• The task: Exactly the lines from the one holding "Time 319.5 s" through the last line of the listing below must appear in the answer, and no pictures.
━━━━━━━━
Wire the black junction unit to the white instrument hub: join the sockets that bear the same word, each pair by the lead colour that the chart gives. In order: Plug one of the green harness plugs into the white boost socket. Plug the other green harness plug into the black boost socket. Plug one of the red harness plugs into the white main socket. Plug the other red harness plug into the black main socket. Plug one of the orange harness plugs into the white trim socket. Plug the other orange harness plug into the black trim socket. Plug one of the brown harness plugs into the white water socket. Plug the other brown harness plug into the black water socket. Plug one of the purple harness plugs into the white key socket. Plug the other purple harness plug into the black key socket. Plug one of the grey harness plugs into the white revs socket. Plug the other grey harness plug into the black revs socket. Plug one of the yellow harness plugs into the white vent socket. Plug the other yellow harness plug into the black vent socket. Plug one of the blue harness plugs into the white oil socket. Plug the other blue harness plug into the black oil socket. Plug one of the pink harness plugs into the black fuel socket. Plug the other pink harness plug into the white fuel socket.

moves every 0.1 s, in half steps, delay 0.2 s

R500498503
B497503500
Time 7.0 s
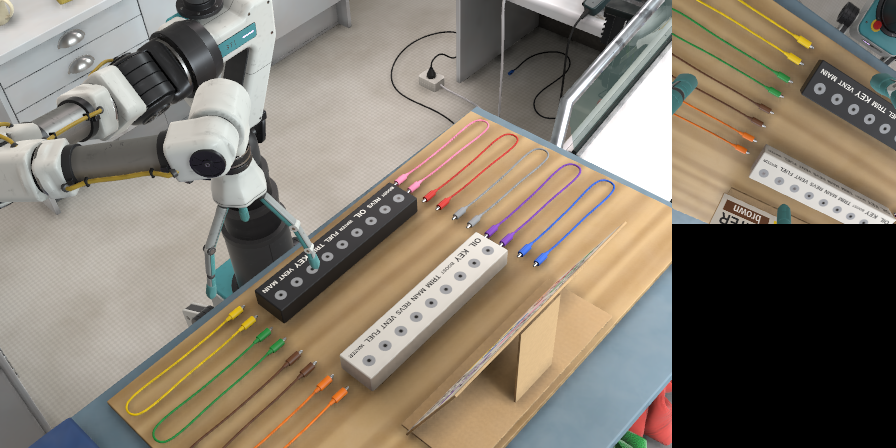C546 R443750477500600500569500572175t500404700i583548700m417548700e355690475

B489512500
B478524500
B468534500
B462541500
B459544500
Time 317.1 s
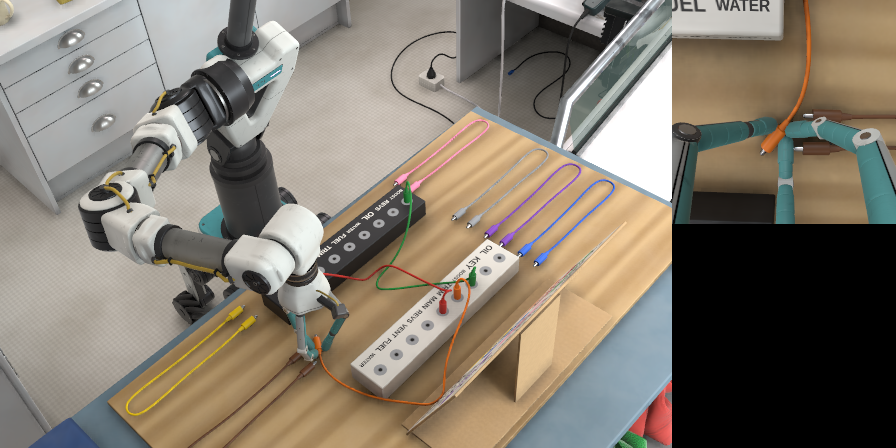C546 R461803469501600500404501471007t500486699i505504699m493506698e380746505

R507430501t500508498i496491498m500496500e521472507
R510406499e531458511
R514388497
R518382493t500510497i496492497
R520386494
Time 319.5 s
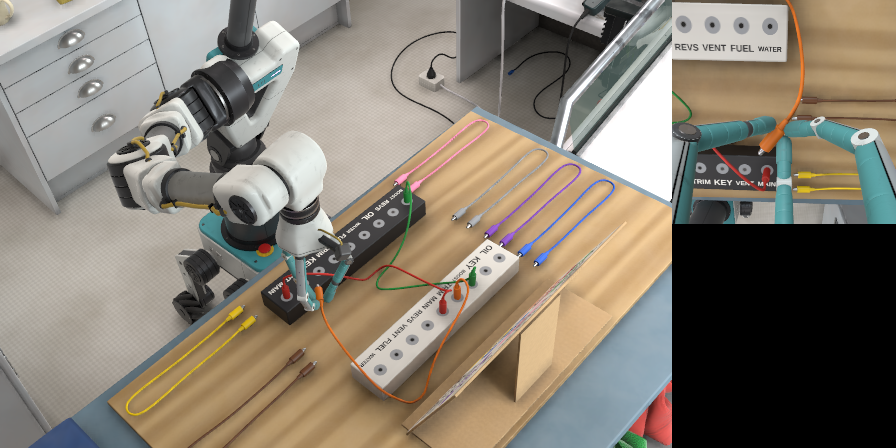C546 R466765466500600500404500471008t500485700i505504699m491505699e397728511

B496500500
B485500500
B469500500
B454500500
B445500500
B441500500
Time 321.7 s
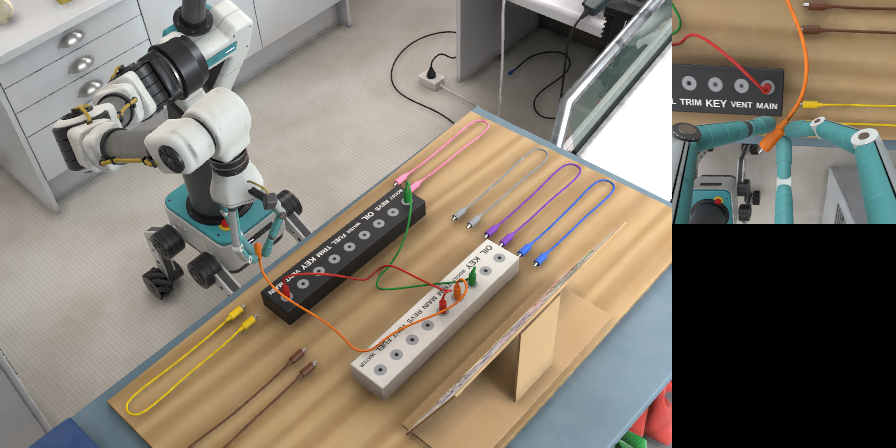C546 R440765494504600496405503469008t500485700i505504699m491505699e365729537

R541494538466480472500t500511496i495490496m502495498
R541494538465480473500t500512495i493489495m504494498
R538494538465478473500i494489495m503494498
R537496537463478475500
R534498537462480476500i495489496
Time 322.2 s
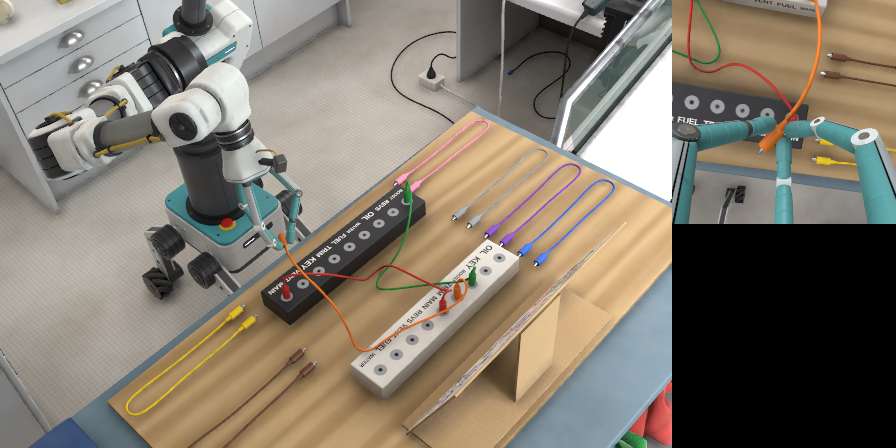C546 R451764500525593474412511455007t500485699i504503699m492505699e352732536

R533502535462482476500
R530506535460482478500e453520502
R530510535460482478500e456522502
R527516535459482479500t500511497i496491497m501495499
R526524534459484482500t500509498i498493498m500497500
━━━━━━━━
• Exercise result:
Time 319.5 s
C546 R466765466500600500404500471008t500485700i505504699m491505699e397728511

B496500500
B485500500
B469500500
B454500500
B445500500
B441500500
Time 321.7 s
C546 R440765494504600496405503469008t500485700i505504699m491505699e365729537

R541494538466480472500t500511496i495490496m502495498
R541494538465480473500t500512495i493489495m504494498
R538494538465478473500i494489495m503494498
R537496537463478475500
R534498537462480476500i495489496
Time 322.2 s
C546 R451764500525593474412511455007t500485699i504503699m492505699e352732536

R533502535462482476500
R530506535460482478500e453520502
R530510535460482478500e456522502
R527516535459482479500t500511497i496491497m501495499
R526524534459484482500t500509498i498493498m500497500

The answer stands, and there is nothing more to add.